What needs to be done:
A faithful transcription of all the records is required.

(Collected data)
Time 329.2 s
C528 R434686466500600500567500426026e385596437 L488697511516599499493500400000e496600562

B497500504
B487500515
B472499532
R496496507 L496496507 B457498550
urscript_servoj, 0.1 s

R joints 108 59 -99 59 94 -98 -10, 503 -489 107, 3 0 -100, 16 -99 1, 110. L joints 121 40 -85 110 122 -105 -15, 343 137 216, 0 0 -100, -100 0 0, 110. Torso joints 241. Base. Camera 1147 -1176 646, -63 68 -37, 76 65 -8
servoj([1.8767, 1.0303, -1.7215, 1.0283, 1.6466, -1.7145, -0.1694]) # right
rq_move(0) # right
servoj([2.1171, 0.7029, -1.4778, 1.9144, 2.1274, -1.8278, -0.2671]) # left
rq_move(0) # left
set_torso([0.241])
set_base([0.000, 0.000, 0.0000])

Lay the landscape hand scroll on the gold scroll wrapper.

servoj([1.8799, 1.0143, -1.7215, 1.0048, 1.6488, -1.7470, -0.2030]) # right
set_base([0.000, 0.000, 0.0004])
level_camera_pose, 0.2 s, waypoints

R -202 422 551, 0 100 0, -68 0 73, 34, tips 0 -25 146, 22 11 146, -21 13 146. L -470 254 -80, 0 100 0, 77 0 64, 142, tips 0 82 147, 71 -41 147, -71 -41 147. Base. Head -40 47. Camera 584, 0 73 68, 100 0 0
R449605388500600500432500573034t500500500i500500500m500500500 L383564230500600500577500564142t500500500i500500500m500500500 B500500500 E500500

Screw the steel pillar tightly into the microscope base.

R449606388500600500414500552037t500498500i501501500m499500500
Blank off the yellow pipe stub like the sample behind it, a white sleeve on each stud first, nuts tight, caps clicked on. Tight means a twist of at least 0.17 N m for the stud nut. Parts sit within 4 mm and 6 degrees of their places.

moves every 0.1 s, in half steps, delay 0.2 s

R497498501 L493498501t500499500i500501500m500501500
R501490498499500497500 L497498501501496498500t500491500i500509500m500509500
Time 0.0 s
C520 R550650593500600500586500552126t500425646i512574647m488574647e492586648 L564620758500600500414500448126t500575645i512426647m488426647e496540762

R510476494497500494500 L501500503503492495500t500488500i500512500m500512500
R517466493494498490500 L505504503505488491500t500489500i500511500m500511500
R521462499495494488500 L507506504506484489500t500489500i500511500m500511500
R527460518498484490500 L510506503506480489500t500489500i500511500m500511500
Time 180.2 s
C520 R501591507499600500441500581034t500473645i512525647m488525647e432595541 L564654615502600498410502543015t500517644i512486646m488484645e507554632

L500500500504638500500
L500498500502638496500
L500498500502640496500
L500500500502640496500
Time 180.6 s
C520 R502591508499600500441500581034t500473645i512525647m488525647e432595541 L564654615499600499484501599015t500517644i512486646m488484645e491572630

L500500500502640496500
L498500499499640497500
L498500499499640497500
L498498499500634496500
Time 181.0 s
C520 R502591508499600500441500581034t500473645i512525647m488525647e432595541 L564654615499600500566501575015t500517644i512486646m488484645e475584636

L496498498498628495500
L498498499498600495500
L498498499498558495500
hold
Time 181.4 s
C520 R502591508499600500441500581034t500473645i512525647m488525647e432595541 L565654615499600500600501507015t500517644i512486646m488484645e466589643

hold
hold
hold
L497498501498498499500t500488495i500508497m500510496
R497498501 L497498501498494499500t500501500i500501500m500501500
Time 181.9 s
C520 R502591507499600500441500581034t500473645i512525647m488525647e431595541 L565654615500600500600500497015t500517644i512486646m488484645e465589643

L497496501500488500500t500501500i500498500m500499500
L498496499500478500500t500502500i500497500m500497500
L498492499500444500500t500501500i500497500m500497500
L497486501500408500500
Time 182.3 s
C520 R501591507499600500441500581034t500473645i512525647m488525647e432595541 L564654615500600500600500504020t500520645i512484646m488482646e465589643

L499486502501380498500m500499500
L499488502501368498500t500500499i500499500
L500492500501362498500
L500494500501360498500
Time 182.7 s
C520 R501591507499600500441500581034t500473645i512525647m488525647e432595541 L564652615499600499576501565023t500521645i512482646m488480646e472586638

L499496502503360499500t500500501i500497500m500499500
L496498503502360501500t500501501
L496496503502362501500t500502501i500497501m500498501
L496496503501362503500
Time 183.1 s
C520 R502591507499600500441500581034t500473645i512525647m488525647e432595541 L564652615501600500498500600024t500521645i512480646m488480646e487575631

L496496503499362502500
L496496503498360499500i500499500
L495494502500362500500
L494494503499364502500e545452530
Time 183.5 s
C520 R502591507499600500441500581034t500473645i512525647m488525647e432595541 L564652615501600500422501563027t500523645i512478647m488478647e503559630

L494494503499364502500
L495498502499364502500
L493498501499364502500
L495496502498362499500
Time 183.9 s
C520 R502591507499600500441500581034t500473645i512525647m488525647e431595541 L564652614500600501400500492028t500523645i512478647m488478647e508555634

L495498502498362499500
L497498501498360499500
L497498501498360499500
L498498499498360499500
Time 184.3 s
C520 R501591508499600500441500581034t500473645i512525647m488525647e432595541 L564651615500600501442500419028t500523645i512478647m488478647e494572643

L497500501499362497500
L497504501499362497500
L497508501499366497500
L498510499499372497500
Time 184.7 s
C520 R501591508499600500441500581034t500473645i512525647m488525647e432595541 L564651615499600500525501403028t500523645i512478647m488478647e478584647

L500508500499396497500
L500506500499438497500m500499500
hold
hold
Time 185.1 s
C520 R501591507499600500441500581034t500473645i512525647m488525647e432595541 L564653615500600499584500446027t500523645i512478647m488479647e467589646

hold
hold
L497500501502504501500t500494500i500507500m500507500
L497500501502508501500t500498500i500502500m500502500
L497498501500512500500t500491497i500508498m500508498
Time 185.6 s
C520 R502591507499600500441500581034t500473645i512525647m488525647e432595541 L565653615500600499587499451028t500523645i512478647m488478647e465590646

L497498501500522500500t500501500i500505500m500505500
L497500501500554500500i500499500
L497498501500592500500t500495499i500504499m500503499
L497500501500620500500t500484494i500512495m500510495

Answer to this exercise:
Time 329.2 s
C528 R434686466500600500567500426026e385596437 L488697511516599499493500400000e496600562

B497500504
B487500515
B472499532
R496496507 L496496507 B457498550
urscript_servoj, 0.1 s

R joints 108 59 -99 59 94 -98 -10, 503 -489 107, 3 0 -100, 16 -99 1, 110. L joints 121 40 -85 110 122 -105 -15, 343 137 216, 0 0 -100, -100 0 0, 110. Torso joints 241. Base. Camera 1147 -1176 646, -63 68 -37, 76 65 -8
servoj([1.8767, 1.0303, -1.7215, 1.0283, 1.6466, -1.7145, -0.1694]) # right
rq_move(0) # right
servoj([2.1171, 0.7029, -1.4778, 1.9144, 2.1274, -1.8278, -0.2671]) # left
rq_move(0) # left
set_torso([0.241])
set_base([0.000, 0.000, 0.0000])

Lay the landscape hand scroll on the gold scroll wrapper.

servoj([1.8799, 1.0143, -1.7215, 1.0048, 1.6488, -1.7470, -0.2030]) # right
set_base([0.000, 0.000, 0.0004])
level_camera_pose, 0.2 s, waypoints

R -202 422 551, 0 100 0, -68 0 73, 34, tips 0 -25 146, 22 11 146, -21 13 146. L -470 254 -80, 0 100 0, 77 0 64, 142, tips 0 82 147, 71 -41 147, -71 -41 147. Base. Head -40 47. Camera 584, 0 73 68, 100 0 0
R449605388500600500432500573034t500500500i500500500m500500500 L383564230500600500577500564142t500500500i500500500m500500500 B500500500 E500500

Screw the steel pillar tightly into the microscope base.

R449606388500600500414500552037t500498500i501501500m499500500
Blank off the yellow pipe stub like the sample behind it, a white sleeve on each stud first, nuts tight, caps clicked on. Tight means a twist of at least 0.17 N m for the stud nut. Parts sit within 4 mm and 6 degrees of their places.

moves every 0.1 s, in half steps, delay 0.2 s

R497498501 L493498501t500499500i500501500m500501500
R501490498499500497500 L497498501501496498500t500491500i500509500m500509500
Time 0.0 s
C520 R550650593500600500586500552126t500425646i512574647m488574647e492586648 L564620758500600500414500448126t500575645i512426647m488426647e496540762

R510476494497500494500 L501500503503492495500t500488500i500512500m500512500
R517466493494498490500 L505504503505488491500t500489500i500511500m500511500
R521462499495494488500 L507506504506484489500t500489500i500511500m500511500
R527460518498484490500 L510506503506480489500t500489500i500511500m500511500
Time 180.2 s
C520 R501591507499600500441500581034t500473645i512525647m488525647e432595541 L564654615502600498410502543015t500517644i512486646m488484645e507554632

L500500500504638500500
L500498500502638496500
L500498500502640496500
L500500500502640496500
Time 180.6 s
C520 R502591508499600500441500581034t500473645i512525647m488525647e432595541 L564654615499600499484501599015t500517644i512486646m488484645e491572630

L500500500502640496500
L498500499499640497500
L498500499499640497500
L498498499500634496500
Time 181.0 s
C520 R502591508499600500441500581034t500473645i512525647m488525647e432595541 L564654615499600500566501575015t500517644i512486646m488484645e475584636

L496498498498628495500
L498498499498600495500
L498498499498558495500
hold
Time 181.4 s
C520 R502591508499600500441500581034t500473645i512525647m488525647e432595541 L565654615499600500600501507015t500517644i512486646m488484645e466589643

hold
hold
hold
L497498501498498499500t500488495i500508497m500510496
R497498501 L497498501498494499500t500501500i500501500m500501500
Time 181.9 s
C520 R502591507499600500441500581034t500473645i512525647m488525647e431595541 L565654615500600500600500497015t500517644i512486646m488484645e465589643

L497496501500488500500t500501500i500498500m500499500
L498496499500478500500t500502500i500497500m500497500
L498492499500444500500t500501500i500497500m500497500
L497486501500408500500
Time 182.3 s
C520 R501591507499600500441500581034t500473645i512525647m488525647e432595541 L564654615500600500600500504020t500520645i512484646m488482646e465589643

L499486502501380498500m500499500
L499488502501368498500t500500499i500499500
L500492500501362498500
L500494500501360498500
Time 182.7 s
C520 R501591507499600500441500581034t500473645i512525647m488525647e432595541 L564652615499600499576501565023t500521645i512482646m488480646e472586638

L499496502503360499500t500500501i500497500m500499500
L496498503502360501500t500501501
L496496503502362501500t500502501i500497501m500498501
L496496503501362503500
Time 183.1 s
C520 R502591507499600500441500581034t500473645i512525647m488525647e432595541 L564652615501600500498500600024t500521645i512480646m488480646e487575631

L496496503499362502500
L496496503498360499500i500499500
L495494502500362500500
L494494503499364502500e545452530
Time 183.5 s
C520 R502591507499600500441500581034t500473645i512525647m488525647e432595541 L564652615501600500422501563027t500523645i512478647m488478647e503559630

L494494503499364502500
L495498502499364502500
L493498501499364502500
L495496502498362499500
Time 183.9 s
C520 R502591507499600500441500581034t500473645i512525647m488525647e431595541 L564652614500600501400500492028t500523645i512478647m488478647e508555634

L495498502498362499500
L497498501498360499500
L497498501498360499500
L498498499498360499500
Time 184.3 s
C520 R501591508499600500441500581034t500473645i512525647m488525647e432595541 L564651615500600501442500419028t500523645i512478647m488478647e494572643

L497500501499362497500
L497504501499362497500
L497508501499366497500
L498510499499372497500
Time 184.7 s
C520 R501591508499600500441500581034t500473645i512525647m488525647e432595541 L564651615499600500525501403028t500523645i512478647m488478647e478584647

L500508500499396497500
L500506500499438497500m500499500
hold
hold
Time 185.1 s
C520 R501591507499600500441500581034t500473645i512525647m488525647e432595541 L564653615500600499584500446027t500523645i512478647m488479647e467589646

hold
hold
L497500501502504501500t500494500i500507500m500507500
L497500501502508501500t500498500i500502500m500502500
L497498501500512500500t500491497i500508498m500508498
Time 185.6 s
C520 R502591507499600500441500581034t500473645i512525647m488525647e432595541 L565653615500600499587499451028t500523645i512478647m488478647e465590646

L497498501500522500500t500501500i500505500m500505500
L497500501500554500500i500499500
L497498501500592500500t500495499i500504499m500503499
L497500501500620500500t500484494i500512495m500510495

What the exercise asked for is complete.